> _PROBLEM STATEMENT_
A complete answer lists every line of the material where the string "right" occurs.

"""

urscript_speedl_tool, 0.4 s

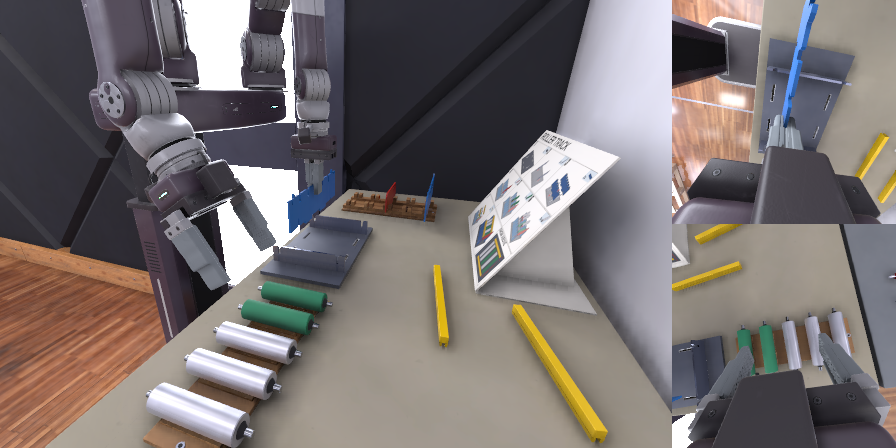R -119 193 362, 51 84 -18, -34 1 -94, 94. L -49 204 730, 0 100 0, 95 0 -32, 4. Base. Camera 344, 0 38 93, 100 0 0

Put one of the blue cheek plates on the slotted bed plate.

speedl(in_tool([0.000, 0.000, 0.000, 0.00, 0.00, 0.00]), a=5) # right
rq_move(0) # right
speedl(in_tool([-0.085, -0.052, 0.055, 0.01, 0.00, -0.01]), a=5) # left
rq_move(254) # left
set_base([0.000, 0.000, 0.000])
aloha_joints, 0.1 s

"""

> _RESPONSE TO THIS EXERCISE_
speedl(in_tool([0.000, 0.000, 0.000, 0.00, 0.00, 0.00]), a=5) # right
rq_move(0) # right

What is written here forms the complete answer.